I found myself asking them: Would you be that way with him? Is this mutual, or is this just him not being able to handle you doing something independent? Not being able to handle you creating a memory without him? What is that about?
And here is where I want to be very careful, because I am not interested in blaming these women. What I am interested in is uncovering why this cycle keeps going. Because the control of women is insidious. It does not always look like domination. Sometimes it looks like devotion. Sometimes it looks like a husband who "just loves you so much" that he cannot bear for you to be away. Sometimes it looks like children who have been so accustomed to their mother being endlessly available that any boundary feels like abandonment. And sometimes, most painfully, it looks like women enforcing these expectations on each other.
That is perhaps the most effective trick the patriarchy ever pulled. It does not need men to police women when women will police themselves. Not because women are complicit. Not because they are choosing this knowingly. But because when you have been marinated in a system for long enough, you start to believe its rules are just the way things are. You start to enforce them without even realizing you are doing it. A mother tells her daughter to be more accommodating. A friend raises her eyebrows when you say you are traveling without your husband. A colleague suggests you should be home more. None of them are trying to control you. They are simply repeating what they were taught, passing along the only template they were given for what a woman's life should look like.

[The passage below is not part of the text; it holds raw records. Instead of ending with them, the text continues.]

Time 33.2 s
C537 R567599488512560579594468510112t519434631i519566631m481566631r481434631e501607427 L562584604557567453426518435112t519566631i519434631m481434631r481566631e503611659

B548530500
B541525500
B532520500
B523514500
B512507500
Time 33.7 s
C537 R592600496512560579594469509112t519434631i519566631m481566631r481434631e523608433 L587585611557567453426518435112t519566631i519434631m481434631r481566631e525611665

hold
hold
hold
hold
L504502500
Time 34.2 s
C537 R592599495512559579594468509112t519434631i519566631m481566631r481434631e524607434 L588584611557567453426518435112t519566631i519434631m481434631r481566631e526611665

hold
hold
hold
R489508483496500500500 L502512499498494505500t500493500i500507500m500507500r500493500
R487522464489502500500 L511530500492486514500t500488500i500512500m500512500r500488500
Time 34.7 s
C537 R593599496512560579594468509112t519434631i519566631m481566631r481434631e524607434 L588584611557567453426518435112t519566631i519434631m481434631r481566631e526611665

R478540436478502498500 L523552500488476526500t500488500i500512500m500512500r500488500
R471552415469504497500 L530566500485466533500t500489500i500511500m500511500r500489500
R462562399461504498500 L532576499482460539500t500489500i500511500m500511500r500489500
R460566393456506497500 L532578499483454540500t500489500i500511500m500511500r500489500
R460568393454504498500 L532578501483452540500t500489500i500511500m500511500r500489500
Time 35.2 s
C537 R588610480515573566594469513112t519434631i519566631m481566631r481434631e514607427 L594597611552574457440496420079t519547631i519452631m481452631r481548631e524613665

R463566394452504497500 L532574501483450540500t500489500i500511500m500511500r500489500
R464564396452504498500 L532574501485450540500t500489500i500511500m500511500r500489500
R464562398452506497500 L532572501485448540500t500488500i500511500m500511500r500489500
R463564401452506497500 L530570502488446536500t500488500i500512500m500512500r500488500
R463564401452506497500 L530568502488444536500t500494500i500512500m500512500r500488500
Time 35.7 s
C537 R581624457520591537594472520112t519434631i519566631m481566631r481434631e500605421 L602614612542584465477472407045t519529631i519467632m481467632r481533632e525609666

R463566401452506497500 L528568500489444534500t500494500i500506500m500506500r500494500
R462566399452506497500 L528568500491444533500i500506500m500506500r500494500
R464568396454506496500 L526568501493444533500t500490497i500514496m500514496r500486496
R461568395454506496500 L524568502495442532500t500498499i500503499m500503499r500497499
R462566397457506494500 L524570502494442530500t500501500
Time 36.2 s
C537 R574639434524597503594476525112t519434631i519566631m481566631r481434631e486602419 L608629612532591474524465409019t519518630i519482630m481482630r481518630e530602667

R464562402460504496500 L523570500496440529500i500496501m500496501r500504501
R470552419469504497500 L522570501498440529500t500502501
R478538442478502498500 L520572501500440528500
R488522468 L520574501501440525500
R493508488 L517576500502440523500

So when those women told me their husbands would "never let them" travel alone, I did not hear women who lacked courage. I heard women who had been given a story so early and so often that it had become part of their identity. And here is the hardest part to name: I think many of them, even though they say this dynamic is frustrating, even though they perform exasperation about being "limited" by their husband's desires, they also find a kind of reassurance in it. Not because they are foolish. But because the system taught them that being needed so much that your freedom has to be negotiated is a form of love. Being commanded and demanded upon becomes a proxy for being valued. If he cannot stand for me to leave, it must mean I matter.
Sit with that for a moment.
How is being controlled a sign of love? How does the restriction of your freedom confirm your worth? How does someone else's inability to manage their own emotions become evidence of how important you are?
It does not. It is a story. It is a very old story, passed down through generations by women who did not know they were passing it down, reinforced by structures that benefit from women staying small, and internalized so deeply that it feels like instinct rather than instruction.
The women I work with are not broken. They do not need to be fixed. What they need is to see the system for what it is so they can start making choices from their own knowing rather than from a script that was written for them long before they were born. They are learning what it sounds like to speak from that knowing. They are discovering that the wisdom they thought they lost was never actually gone. It was waiting for them to get quiet enough, brave enough, and supported enough to hear it again.
You do not need permission to go to Scotland. You do not need permission to take up space in your own life. You do not need to perform smallness so that someone else can feel big.
And if you find yourself policing another woman's freedom, even gently, even with love, I would invite you to ask yourself: whose voice is that? Is it yours? Or is it the echo of a system that taught you that a woman alone is a woman doing something wrong?
You already know the answer. You just forgot.